『トゥエンティフォー・セブン』の主人公は、希望もなく争いに明け暮れる若者たちのためにボクシング・ジムを作る。この主人公は、若者たちのロールモデルになるかに見える。しかし結局、サッチャー時代を生きる大人がジムという希望を奪い去ってしまう。メドウズにとって最も悲惨な現実とは、大人がロールモデルになれず、子供がロールモデルを見出せない世界なのだ。
新作では、そんな現実が、より複雑な人間関係を通して掘り下げられていくが、そこに話を進める前に振り返っておきたい映画がもう1本ある。ロールモデルという視点から、サッチャー時代を描いているのは、メドウズだけではない。スティーヴン・フリアーズ監督の『マイ・ビューティフル・ランドレット』では、この『THIS IS ENGLAND』に通じる状況が、ショーンとは異なる立場の若者、つまり移民の視点から描かれ、参考になる。

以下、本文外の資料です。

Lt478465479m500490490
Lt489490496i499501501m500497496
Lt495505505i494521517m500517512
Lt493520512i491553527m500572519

アル中の父親と貧しい生活を送るパキスタン系の若者オマールは、羽振りのいい叔父から赤字のコイン・ランドリーをまかされ、幼なじみの白人ジョニーを誘い、金儲けにのめり込んでいく。サッチャリズムは個人の自助努力を奨励したため、移民にも成功のチャンスがあった。だが、オマールの生き方や心理には歪みがある。彼は、かつてジョニーが移民排斥のデモに加わったことに傷つき、自分が雇い主になったことに優越感を感じてもいる。祖国では優れたジャーナリストだったオマールの父親は、息子の現状を嘆き、彼が大学に戻ることを望んでいる。そうすれば、いまこの国で誰が誰になにをしているかがわかるからだ。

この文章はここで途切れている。